Marlboro vs. Roll-your-own Tobaccos

Big Release is Dead, Continual Development is King, "Release Early, Release Often" and some other open-source-with-no-economic-value-hubris are nothing but myth and fallacies. I may not be "in the circulation" for quite sometime or I don't want to be anymore. After researching further about "The Man Who Moved 14 Million iPods last 2005" and starts turning things around again. I had come to realized that some guys in the Open Source community who's doing their own style of evangelism practically "don't get it".

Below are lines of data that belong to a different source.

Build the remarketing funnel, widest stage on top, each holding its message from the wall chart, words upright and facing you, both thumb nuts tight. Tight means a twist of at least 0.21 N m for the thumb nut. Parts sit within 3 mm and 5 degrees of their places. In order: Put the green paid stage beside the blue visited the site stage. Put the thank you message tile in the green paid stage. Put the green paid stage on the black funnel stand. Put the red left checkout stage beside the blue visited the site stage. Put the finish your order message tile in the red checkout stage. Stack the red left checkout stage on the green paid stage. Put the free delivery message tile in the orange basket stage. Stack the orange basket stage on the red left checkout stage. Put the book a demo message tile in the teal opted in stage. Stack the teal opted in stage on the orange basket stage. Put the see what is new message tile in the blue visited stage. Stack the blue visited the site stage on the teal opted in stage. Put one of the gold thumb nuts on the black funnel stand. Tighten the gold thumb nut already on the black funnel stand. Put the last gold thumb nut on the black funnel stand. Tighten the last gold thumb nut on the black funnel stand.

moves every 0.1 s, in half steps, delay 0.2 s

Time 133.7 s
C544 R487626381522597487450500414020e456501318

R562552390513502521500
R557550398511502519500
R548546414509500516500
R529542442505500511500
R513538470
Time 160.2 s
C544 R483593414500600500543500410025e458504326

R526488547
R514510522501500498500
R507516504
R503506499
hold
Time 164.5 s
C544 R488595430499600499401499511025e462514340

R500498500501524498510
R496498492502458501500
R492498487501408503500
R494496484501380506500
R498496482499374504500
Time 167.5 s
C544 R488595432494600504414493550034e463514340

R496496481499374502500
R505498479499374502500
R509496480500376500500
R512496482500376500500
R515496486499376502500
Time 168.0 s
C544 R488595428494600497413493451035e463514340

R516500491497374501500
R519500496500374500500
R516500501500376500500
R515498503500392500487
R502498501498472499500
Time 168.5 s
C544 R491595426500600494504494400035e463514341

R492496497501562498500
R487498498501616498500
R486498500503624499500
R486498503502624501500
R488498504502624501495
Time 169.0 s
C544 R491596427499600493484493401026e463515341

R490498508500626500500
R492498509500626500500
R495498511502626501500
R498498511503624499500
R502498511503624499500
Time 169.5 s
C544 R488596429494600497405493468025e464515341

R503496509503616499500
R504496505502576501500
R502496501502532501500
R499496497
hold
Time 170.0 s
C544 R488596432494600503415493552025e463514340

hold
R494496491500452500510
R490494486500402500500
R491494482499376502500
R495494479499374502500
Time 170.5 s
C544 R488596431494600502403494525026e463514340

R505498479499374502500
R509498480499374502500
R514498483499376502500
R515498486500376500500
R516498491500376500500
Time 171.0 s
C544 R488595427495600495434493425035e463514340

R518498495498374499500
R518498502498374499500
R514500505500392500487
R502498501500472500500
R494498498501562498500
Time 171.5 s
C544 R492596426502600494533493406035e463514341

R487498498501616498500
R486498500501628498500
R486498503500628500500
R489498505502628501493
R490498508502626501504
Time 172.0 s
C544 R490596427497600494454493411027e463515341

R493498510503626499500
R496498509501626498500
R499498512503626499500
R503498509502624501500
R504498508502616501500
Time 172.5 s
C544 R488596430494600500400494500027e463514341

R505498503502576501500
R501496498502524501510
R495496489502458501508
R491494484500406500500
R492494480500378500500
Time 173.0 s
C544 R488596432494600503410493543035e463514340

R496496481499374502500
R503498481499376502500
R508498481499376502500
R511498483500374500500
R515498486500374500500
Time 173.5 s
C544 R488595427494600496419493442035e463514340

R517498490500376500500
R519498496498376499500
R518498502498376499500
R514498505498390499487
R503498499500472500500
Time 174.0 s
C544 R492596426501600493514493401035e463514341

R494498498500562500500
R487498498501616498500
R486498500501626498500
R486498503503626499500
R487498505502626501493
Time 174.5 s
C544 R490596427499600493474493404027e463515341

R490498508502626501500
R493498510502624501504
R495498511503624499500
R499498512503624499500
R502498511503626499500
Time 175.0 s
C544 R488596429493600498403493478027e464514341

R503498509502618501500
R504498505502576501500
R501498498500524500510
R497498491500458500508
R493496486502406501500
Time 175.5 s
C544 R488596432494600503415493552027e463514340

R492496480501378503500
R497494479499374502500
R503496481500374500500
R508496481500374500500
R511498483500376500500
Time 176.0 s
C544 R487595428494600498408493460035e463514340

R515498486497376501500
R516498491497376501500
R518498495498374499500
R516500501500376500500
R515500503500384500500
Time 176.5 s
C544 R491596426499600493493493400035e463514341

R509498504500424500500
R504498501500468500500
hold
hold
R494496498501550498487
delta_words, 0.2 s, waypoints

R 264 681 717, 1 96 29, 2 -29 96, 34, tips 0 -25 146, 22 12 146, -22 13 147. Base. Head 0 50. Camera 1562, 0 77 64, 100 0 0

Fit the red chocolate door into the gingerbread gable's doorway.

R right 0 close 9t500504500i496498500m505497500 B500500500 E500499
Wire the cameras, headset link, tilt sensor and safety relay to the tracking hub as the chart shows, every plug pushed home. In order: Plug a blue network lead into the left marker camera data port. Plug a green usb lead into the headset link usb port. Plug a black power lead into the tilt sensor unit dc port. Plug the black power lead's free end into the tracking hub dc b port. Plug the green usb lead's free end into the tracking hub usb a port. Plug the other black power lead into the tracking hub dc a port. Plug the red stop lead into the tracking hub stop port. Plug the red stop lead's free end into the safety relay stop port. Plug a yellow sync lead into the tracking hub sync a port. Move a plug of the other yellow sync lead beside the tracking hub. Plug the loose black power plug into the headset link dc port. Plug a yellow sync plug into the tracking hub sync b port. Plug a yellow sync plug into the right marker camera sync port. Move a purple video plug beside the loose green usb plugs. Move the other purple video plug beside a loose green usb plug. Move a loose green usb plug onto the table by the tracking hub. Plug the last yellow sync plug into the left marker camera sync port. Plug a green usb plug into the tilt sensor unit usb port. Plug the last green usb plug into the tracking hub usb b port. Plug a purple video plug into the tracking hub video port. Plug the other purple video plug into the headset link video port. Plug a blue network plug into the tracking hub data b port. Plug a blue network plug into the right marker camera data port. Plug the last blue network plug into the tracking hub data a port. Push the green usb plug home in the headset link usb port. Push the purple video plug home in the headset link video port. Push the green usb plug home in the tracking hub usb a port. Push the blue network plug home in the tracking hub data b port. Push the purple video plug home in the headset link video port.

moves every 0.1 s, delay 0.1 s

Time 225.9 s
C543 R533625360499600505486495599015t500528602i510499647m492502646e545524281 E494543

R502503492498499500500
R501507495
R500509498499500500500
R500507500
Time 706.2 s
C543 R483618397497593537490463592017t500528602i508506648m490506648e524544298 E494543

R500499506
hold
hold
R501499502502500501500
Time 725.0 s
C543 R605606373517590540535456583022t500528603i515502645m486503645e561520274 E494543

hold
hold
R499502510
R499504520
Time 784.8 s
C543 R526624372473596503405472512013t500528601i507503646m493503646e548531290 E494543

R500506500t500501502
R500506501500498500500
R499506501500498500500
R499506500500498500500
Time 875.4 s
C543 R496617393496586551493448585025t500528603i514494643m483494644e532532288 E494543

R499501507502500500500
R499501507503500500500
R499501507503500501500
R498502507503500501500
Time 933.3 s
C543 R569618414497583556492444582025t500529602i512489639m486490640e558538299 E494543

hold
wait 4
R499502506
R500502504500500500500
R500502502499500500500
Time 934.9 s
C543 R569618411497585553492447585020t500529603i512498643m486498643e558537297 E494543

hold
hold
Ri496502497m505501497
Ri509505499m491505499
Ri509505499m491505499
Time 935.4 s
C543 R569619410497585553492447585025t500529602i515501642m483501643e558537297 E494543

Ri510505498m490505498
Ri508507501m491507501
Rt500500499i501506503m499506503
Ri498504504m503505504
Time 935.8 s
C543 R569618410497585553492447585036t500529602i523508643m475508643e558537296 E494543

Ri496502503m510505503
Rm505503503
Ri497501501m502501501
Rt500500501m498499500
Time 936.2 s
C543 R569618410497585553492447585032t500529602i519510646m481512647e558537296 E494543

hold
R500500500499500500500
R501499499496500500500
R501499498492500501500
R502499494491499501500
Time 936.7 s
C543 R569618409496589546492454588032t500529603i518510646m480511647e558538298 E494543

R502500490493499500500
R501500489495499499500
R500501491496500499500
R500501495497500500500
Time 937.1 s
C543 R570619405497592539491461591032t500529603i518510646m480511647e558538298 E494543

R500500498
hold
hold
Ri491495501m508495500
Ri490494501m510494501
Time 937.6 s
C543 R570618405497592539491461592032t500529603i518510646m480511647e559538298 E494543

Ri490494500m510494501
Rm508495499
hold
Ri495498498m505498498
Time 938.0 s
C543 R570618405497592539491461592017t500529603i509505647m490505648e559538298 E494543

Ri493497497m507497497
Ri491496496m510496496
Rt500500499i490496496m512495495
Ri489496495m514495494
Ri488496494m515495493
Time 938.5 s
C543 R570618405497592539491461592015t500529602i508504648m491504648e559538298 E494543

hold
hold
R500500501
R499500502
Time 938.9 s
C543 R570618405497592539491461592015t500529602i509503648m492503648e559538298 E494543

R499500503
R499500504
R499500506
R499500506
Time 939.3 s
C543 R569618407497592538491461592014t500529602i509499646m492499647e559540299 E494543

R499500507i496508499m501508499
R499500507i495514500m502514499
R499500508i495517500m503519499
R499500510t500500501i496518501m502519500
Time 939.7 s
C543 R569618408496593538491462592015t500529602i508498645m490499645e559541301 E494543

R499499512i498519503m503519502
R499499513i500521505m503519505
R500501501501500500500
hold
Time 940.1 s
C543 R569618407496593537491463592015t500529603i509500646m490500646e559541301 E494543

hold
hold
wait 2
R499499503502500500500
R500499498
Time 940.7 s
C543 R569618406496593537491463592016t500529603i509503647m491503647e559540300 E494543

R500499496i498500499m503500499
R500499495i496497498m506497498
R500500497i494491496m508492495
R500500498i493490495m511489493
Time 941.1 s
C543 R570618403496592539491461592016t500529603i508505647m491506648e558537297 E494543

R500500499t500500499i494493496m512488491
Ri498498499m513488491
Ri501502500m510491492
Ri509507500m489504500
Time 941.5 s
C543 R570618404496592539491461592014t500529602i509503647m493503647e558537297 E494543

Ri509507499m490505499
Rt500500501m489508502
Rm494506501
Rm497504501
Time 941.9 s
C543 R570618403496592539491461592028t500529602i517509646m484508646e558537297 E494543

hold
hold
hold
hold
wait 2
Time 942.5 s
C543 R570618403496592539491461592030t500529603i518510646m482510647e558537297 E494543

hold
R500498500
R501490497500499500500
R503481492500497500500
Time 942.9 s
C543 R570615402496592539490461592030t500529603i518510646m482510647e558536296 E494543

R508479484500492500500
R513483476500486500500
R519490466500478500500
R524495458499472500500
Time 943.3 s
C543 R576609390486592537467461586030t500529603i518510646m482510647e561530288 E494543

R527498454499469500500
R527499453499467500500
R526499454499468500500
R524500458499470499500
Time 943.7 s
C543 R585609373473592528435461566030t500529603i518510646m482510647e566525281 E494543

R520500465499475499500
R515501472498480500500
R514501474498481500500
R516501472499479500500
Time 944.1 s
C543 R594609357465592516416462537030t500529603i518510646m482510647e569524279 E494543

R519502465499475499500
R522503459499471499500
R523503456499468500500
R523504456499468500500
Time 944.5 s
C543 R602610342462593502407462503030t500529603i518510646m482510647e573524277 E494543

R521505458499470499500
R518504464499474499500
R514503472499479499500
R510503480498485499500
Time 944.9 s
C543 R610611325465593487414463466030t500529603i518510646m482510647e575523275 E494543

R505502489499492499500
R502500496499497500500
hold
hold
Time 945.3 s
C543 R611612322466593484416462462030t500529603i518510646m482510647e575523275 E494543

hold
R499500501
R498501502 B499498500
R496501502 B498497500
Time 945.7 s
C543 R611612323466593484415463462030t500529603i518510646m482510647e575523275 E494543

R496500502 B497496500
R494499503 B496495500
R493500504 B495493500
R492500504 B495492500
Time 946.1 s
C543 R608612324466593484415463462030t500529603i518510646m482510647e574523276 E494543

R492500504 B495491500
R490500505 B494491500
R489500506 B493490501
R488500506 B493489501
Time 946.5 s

How you[The Muggle] would like to buy my software? With a nice looking box and a cool manual that you will only read once and display it in your bookshelf because it really looks damn cool and you want to flaunt your guest that you "have" it? Or simply download it from the Web, pay and get a "Thank you" from an emotionless server?

Would you [The Muggle] use an application that you bought[most of the time for a premium] but can't feel it's your own because it's running from a server somewhere in Cayman Islands and it's just being served up to you through the browser?

Again, how would you[The Muggle] like to buy my software? With a nice looking gadget that runs it? That you can use in your car, at work, at play? Or does it requires Hibernate, Appfuse and all this shit just to make it work? And can't rely on them for the after-download-and-deploy service? Don't get me wrong I know it's open source.

Where's the prestige? Where's the value that it puts in everyones' heads? Get it?

When I buy the latest Porsche, I know my neighbors will going to talk about me, When I buy anything with real value, the value returns to me in many forms. Get it?